Saucepans come in a variety of shapes, including ones with tall and flat sides as well as ones with wider and shallow sides. The former is going to heat more quickly, while the latter is going to do a better job of retaining heat without burning or evaporating ingredients.


There are three main materials for saucepans: nonstick, stainless steel, and enameled cast iron. Stainless steel is most popular for its durability and its ability to retain heat. Plus, it's usually dishwasher safe, unlike many enameled cast iron or nonstick options. Nonstick is preferable for its easy-to-clean surface, allowing liquids to pour out effortlessly. Both stainless steel and nonstick saucepans are often made with an aluminum core, which is an excellent heat conductor. Enameled cast iron is made of heavy-duty cast iron coated with an enamel glaze that provides some nonstick qualities yet provides superior heat retention. Drawbacks to enameled cast iron include its heaviness and high price tag.

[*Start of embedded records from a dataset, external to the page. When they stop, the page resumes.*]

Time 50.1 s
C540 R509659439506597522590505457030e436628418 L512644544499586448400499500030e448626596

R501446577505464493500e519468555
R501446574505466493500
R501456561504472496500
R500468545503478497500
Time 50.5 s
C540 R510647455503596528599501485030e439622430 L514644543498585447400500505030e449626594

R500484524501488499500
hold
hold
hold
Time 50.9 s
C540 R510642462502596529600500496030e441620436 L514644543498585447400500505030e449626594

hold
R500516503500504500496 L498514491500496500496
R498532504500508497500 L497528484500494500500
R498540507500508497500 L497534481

Saucepans usually come with lids, but they can differ in material and fit. Glass covers are convenient because they allow you to watch your food while it cooks, while stainless steel and cast iron lids are excellent at retaining heat.


Sometimes, saucepan handles are made with the same material as the pan, and other times they feature heat-resistant materials or cushioning. Ergonomically shaped handles offer the most comfortable and natural grip. Another important factor to pay attention to is how the handle is attached to the pan. Handles attached by flush rivets are best. Be cautious of ones that are glued on or attached by a normal screw—these are unlikely to stand the test of time.

Other Features

While the above factors are most important when buying a saucepan, some models come with additional features, such as pour spouts, built-in strainers, and measurement markings.

About Our Tests

Allrecipes Product Tester Alyssa Sybertz carefully researched and evaluated the best saucepans on the market. Each saucepan was tested for its ability to quickly come to temperature and retain heat, using two different testing methods:

  1. Boiled Water Test: Each pan was timed for how long it took for four cups of water to come to a boil.
  2. Alfredo Sauce Test: Alyssa used each saucepan to make alfredo sauce, in order to test how well the cheese melts, how well the sauce thickens, and whether the cream would consistently simmer without scalding.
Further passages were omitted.